Hitchcock was assaulted in September 2008 by a reputed gang member from her Rogers Park neighborhood who wanted to fight her grandson, she said.
As Julio Hernandez and a few others gathered beneath her window in the 1400 block of West Pratt Boulevard, Hitchcock leaned out to tell them her grandson wouldn’t fight. She then told them: “Why don’t you all just go ahead and leave?”
Hernandez, 20, allegedly stepped from behind a tree and pitched a brick at Hitchcock’s face. It hit her so hard that emergency responders thought she’d been shot, she said. Hitchcock suffered a fractured jaw and skull and required stiches across one cheek.

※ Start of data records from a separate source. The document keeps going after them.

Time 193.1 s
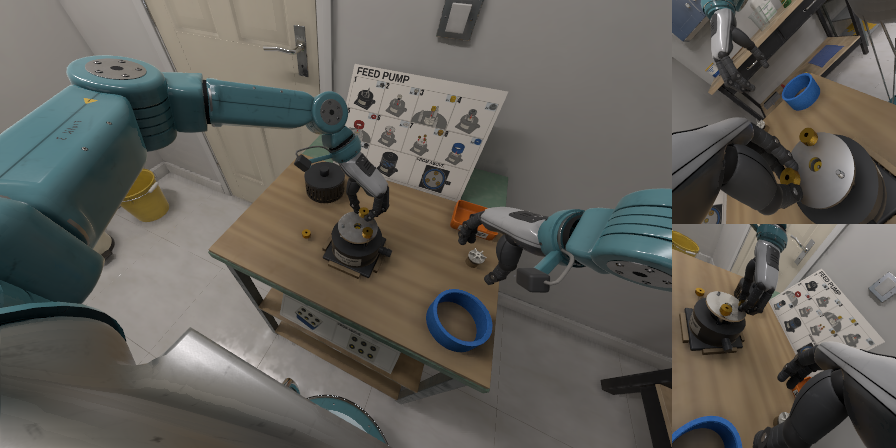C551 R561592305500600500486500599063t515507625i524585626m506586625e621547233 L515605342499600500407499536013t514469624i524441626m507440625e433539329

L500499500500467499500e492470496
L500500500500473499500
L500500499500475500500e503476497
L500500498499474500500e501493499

Two days later, the family spotted Hernandez and called police.
Lardino, 49, responded with his partner, Officer James Kurth, who also was recognized Wednesday. The 13-year officer said he was startled by Hitchcock’s injuries -- even two days after her attack. “She was all lumped up,” Lardino said. “She looked like something out of a horror movie.”
The partners, who are assigned to a Belmont Area police team, headed out with a description of Hernandez, including his clothing and the fact that he went by the nickname “Rabbit.”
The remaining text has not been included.